すでにモバイルファーストインデックスに切り替えが済んでいるサイトは影響はありません。(正確に言えば、すでに影響を受けた可能性があります)

まだMFIへの移行が済んでいないサイトで、これからモバイルファーストインデックスへの切り替えによって影響を受ける可能性のあるサイトは以下の通りです。

  • パソコン向けとモバイル向けのコンテンツに差があり、モバイル向けコンテンツのコンテンツ量が少ないケース
  • モバイル向けのGooglebotのアクセスをhtaccess等で制限またはパソコン向けクローラを優先する設定にしているケース

コンテンツの提供ケースとMFI切り替えの影響有無

コンテンツ提供ケース 影響 コンテンツ提供パターン
(コンテンツ量の違い)
見解・補足
パターン①
PC向けのみ提供
なし なし インデックスするコンテンツに変化がないため、影響は軽微
パターン②
PC向けとモバイル向けを提供し、コンテンツに差分なし
なし インデックスするコンテンツに変化がないため、影響は軽微
パターン③
PC向けとモバイル向けを提供し、コンテンツに差がある(PC向けが潤沢)
あり(悪い影響) インデックスするコンテンツに変化があり、モバイル向けの品質が乏しいのであれば、悪影響を受ける可能性大
パターン④
PC向けとモバイル向けを提供し、コンテンツに差がある(モバイル向けが潤沢)
あり(良い影響) インデックスするコンテンツに変化があるが、モバイル向けの品質が高いのであれば、良い影響を受ける可能性はある
パターン⑤
モバイル向けのみ提供
あり(良い影響) なし インデックスするコンテンツに変化はないが、モバイル向けGooglebotによるインデックスに切り替わるため、好転する可能性はある

上記の通り③のPC向けとモバイル向けを提供し、コンテンツに差がある(PC向けが潤沢)ケースにおいては、SEO的に影響を受けることになります。

これは、Googleでも明言しています。

意図的にモバイルページのコンテンツをパソコン用ページよりも少なくしている場合、サイトでモバイル ファースト インデックス登録を有効にすると、Google がページから取得できる情報が減少するため、ある程度のトラフィック損失が発生する可能性があります。
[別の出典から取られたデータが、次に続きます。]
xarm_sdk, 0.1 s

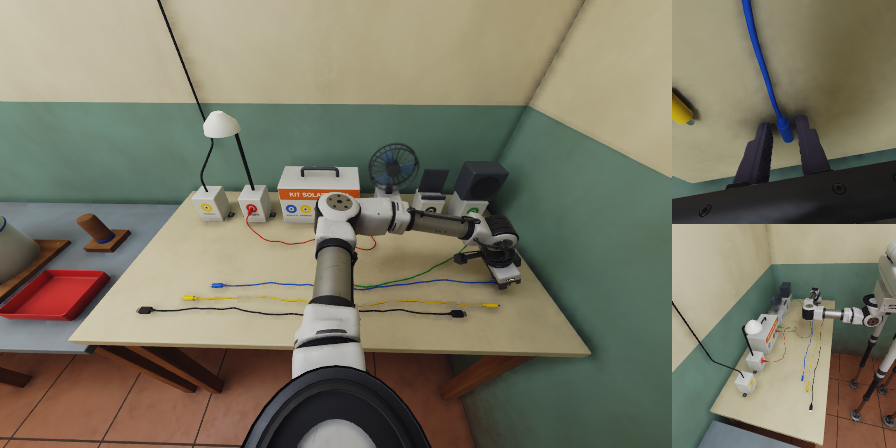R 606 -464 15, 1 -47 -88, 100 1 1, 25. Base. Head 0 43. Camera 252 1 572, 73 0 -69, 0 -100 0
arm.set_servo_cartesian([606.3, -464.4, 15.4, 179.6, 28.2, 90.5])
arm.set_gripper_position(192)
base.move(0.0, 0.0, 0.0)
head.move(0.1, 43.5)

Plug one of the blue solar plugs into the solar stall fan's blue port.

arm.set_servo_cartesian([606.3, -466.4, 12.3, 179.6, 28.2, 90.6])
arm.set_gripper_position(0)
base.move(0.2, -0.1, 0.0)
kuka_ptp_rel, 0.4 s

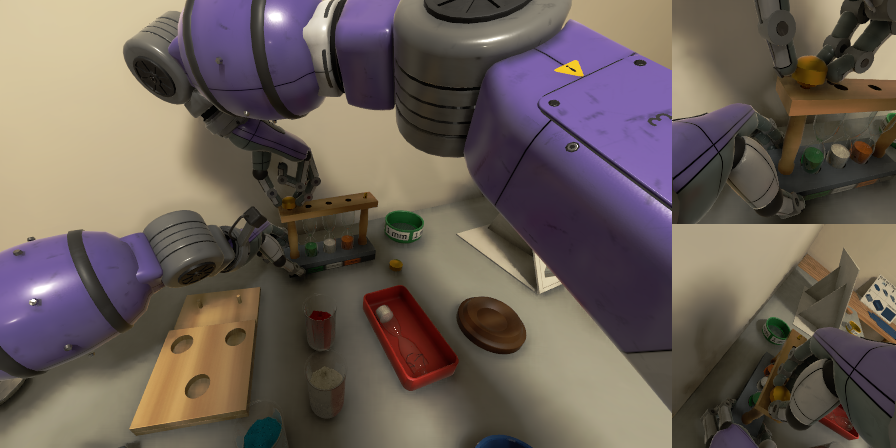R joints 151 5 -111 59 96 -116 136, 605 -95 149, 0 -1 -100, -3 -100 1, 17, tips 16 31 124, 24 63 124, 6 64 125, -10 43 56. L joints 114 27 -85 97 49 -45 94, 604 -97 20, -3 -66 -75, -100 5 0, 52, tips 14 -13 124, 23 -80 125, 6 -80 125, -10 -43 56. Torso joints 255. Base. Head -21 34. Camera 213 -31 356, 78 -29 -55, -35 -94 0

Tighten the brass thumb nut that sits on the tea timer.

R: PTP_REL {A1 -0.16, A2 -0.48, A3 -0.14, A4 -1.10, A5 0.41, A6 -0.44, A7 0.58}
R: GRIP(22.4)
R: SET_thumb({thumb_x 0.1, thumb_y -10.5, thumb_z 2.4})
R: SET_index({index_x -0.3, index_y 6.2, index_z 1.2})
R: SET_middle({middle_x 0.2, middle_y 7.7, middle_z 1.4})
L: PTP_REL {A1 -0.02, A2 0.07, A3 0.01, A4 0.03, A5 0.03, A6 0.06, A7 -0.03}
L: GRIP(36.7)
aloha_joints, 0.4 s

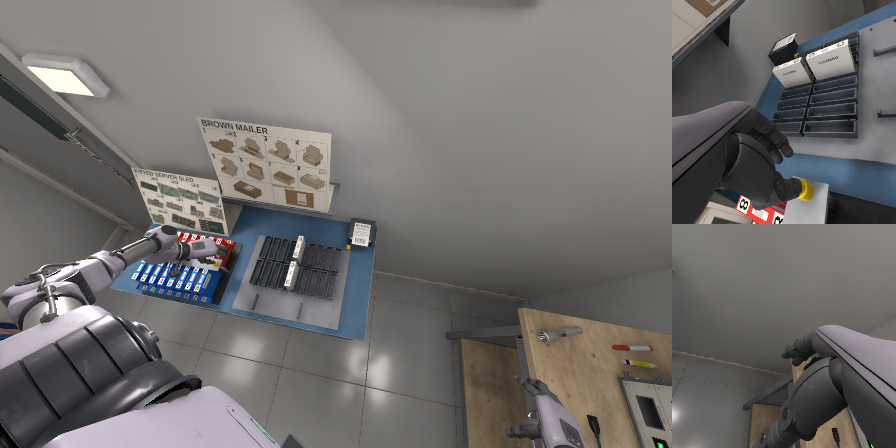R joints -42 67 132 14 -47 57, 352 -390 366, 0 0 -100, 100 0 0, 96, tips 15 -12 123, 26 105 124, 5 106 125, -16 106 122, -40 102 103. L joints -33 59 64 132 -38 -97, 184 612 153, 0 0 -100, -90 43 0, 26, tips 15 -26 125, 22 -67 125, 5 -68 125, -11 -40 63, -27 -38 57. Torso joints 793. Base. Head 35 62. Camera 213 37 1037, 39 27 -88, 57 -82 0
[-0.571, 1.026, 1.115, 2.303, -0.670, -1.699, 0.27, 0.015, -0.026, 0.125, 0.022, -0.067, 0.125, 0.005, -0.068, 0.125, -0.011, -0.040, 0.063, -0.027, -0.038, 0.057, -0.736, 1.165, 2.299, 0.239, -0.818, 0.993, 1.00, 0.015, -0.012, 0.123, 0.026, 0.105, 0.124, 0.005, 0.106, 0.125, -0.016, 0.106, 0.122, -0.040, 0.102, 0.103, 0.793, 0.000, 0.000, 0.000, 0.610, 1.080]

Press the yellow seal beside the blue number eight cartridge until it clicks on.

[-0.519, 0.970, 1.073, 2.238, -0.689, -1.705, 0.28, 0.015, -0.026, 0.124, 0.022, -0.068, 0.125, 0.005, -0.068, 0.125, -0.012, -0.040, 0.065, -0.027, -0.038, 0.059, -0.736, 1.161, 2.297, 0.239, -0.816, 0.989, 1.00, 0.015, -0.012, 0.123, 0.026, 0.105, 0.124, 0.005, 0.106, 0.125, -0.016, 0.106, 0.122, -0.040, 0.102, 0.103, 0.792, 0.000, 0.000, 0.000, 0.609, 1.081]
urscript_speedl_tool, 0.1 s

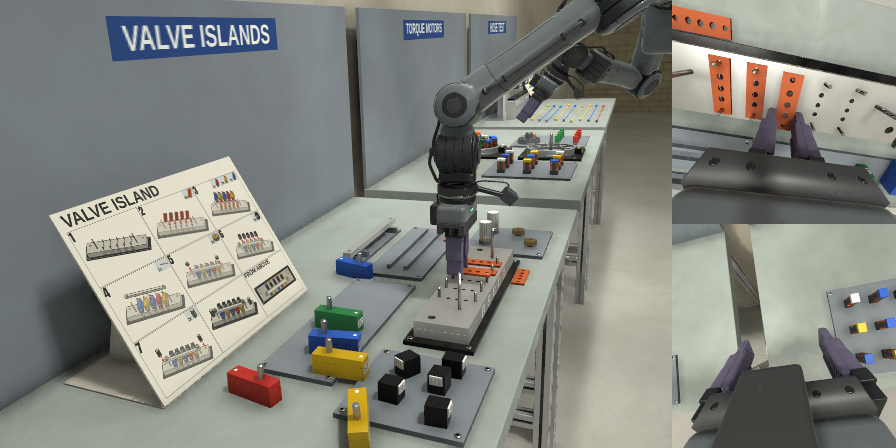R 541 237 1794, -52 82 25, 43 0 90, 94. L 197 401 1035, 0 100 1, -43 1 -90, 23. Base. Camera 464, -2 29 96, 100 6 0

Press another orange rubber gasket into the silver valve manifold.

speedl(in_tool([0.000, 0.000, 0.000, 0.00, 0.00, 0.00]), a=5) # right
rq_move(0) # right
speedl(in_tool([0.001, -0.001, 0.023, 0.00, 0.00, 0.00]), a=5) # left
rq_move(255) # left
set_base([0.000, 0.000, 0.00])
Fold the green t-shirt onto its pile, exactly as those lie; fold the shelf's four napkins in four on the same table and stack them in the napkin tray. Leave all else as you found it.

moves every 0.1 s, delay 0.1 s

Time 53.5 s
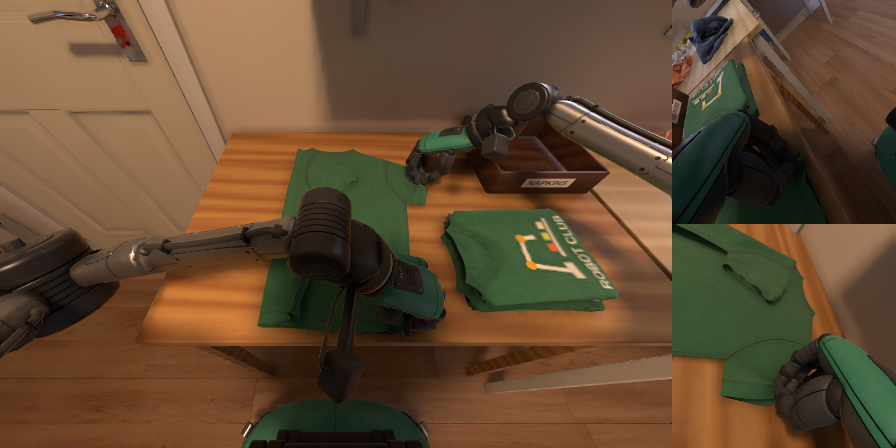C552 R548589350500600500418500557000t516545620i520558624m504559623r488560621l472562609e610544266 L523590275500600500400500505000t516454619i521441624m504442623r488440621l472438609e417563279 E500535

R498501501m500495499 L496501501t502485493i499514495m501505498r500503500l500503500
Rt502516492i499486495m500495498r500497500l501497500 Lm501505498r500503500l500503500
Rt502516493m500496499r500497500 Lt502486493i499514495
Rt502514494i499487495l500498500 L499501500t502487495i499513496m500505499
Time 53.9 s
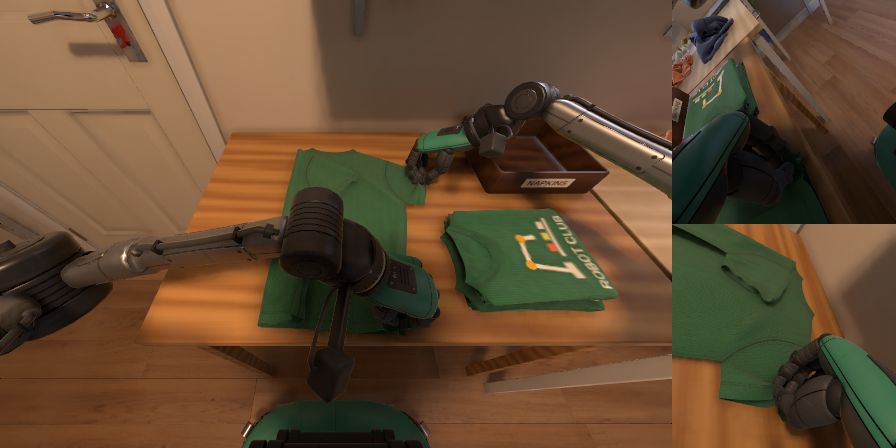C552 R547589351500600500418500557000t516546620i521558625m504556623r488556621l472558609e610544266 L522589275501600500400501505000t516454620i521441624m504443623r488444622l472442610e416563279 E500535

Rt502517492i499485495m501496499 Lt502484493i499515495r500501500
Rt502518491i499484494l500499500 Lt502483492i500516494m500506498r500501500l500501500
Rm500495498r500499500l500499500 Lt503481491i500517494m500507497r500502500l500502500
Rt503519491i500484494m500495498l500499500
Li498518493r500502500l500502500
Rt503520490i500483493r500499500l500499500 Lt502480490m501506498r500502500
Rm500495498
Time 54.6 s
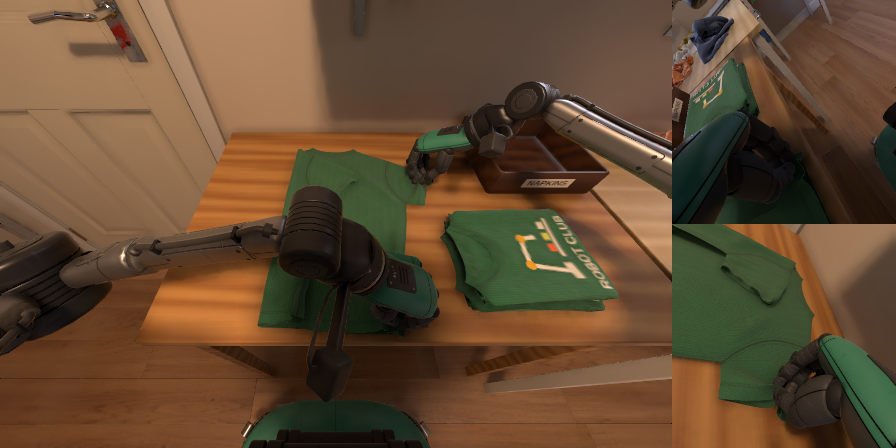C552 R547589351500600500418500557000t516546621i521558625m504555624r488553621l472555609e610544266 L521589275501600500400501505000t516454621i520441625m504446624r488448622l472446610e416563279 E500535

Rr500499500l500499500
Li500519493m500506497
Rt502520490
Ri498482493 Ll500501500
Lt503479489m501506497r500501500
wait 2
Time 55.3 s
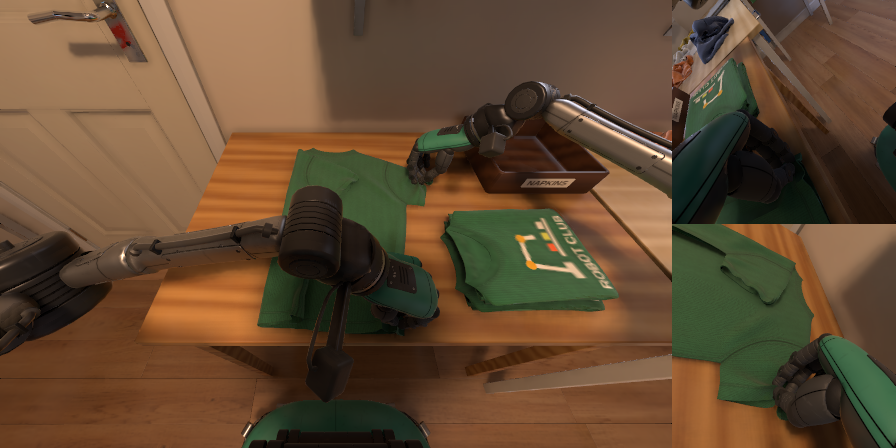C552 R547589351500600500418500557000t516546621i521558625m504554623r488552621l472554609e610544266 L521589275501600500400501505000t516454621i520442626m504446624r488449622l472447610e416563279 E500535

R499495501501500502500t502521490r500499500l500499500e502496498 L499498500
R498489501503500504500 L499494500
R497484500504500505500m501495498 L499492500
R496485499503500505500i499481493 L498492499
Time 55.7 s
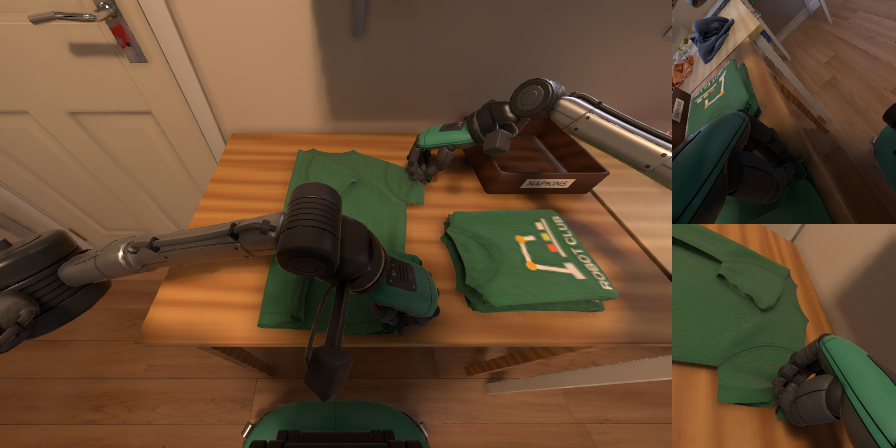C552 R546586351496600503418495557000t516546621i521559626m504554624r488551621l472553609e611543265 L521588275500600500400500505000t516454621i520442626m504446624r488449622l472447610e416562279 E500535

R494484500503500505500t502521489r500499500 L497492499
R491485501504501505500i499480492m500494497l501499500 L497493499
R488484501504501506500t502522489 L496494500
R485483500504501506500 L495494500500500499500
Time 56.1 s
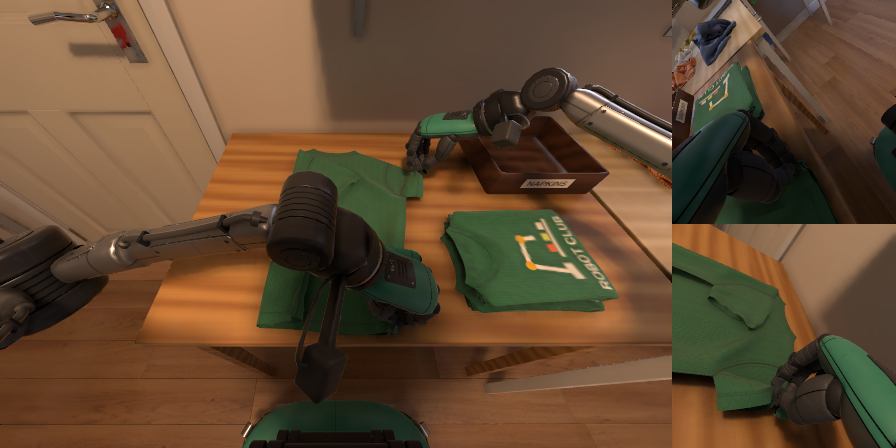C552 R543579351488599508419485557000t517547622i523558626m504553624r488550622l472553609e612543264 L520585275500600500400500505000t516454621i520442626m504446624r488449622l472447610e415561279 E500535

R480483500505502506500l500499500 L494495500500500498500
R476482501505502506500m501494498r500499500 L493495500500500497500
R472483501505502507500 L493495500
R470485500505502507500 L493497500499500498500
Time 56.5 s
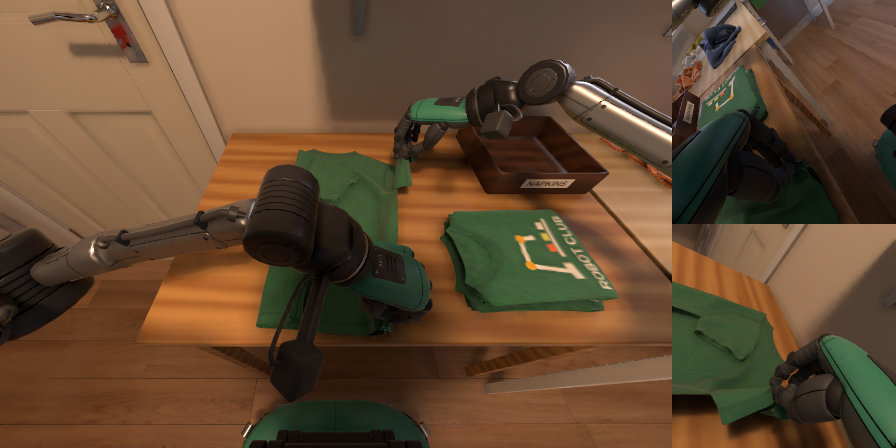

③のケースにおかれましては、モバイルファーストインデックス切り替えの前にモバイル向けコンテンツの提供、品質の向上への対策が急務となります。

一方で、パソコン向けのサイトしか提供していないケース①はコンテンツに変化がないため、影響は軽微です。

GooglebotがPC向けからモバイル向けに切り替わったとしても、PC向けのサイトを今まで通りクロールして、インデックスするためです。

もちろん、botの違いによって影響を受ける可能性がないとは言えないので、これを機にレスポシブルUIのサイトへの移行を考えてみてはいかがでしょうか。

なお、モバイル端末からの閲覧を想定していないPC向けのみのサイト自体のSEOへの影響はもちろんあります。

ただし、それはコンテンツ自体の提供の仕方に問題があるだけで、今回のモバイルファーストインデックスの移行に関する影響とは異なるものなので、認識誤りが無いよう注意してください。